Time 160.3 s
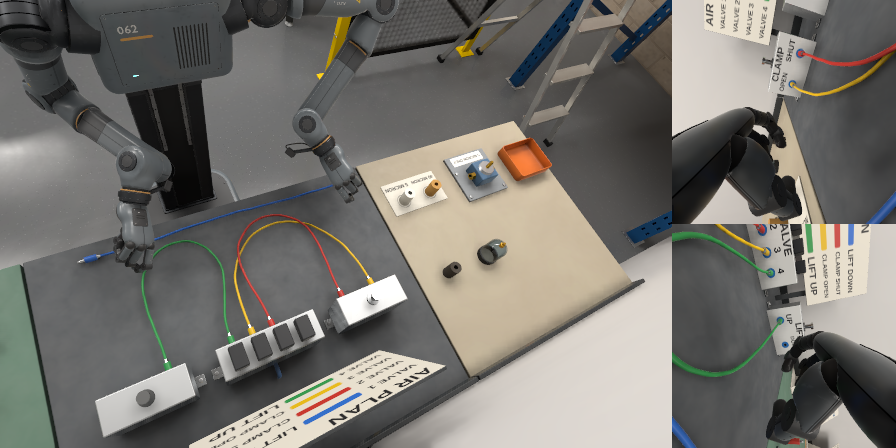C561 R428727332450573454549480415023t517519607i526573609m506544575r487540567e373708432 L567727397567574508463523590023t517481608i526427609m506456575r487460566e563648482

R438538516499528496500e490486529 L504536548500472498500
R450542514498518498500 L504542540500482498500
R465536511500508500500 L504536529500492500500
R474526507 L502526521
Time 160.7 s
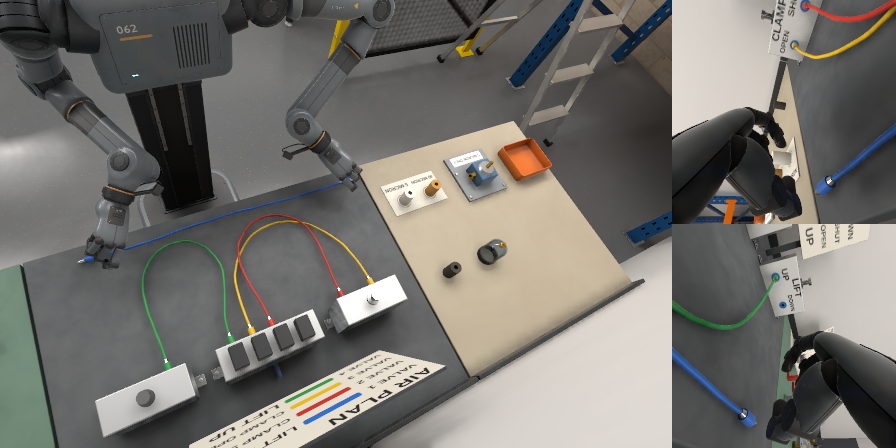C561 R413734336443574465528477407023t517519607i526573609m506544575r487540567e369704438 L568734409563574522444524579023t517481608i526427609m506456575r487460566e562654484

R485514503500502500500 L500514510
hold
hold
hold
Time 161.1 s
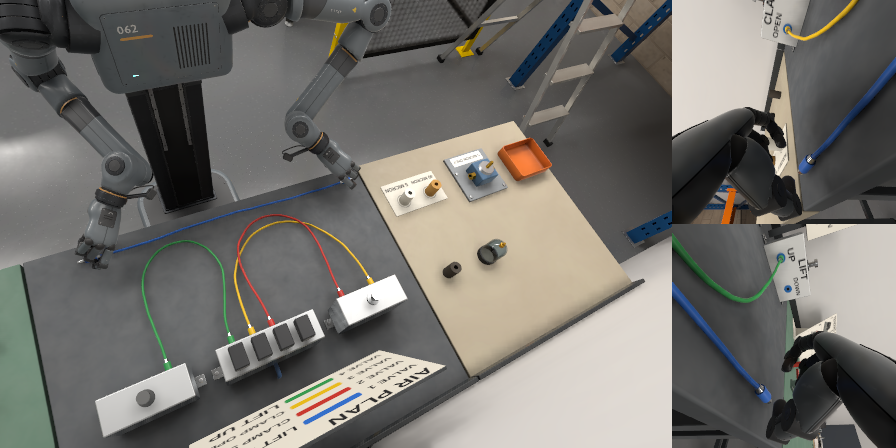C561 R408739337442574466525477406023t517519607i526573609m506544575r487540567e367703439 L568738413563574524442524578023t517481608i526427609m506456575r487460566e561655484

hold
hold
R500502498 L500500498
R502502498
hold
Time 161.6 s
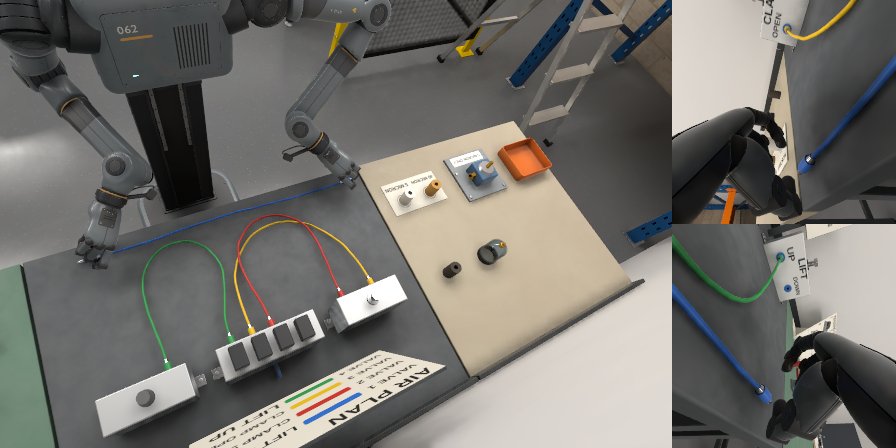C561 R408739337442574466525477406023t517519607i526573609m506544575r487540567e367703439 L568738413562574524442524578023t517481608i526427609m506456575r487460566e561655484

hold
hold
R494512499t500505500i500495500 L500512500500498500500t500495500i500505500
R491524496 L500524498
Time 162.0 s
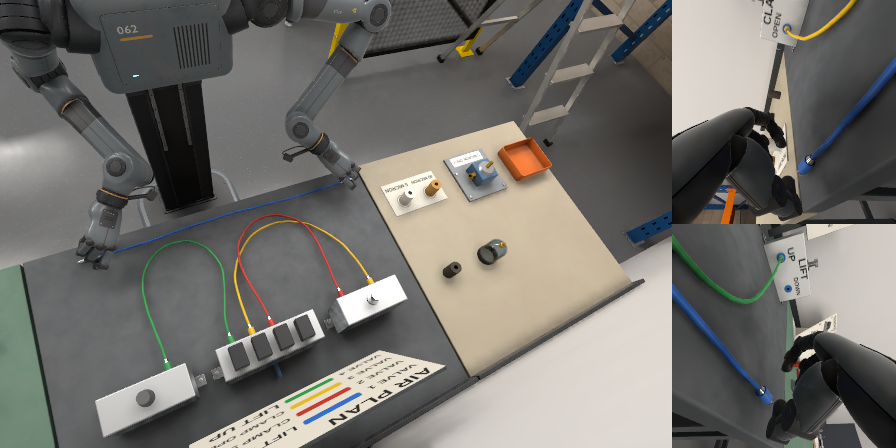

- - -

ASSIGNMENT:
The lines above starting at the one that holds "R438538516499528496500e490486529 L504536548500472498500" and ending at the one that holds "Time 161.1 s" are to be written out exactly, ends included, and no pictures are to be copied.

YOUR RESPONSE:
R438538516499528496500e490486529 L504536548500472498500
R450542514498518498500 L504542540500482498500
R465536511500508500500 L504536529500492500500
R474526507 L502526521
Time 160.7 s
C561 R413734336443574465528477407023t517519607i526573609m506544575r487540567e369704438 L568734409563574522444524579023t517481608i526427609m506456575r487460566e562654484

R485514503500502500500 L500514510
hold
hold
hold
Time 161.1 s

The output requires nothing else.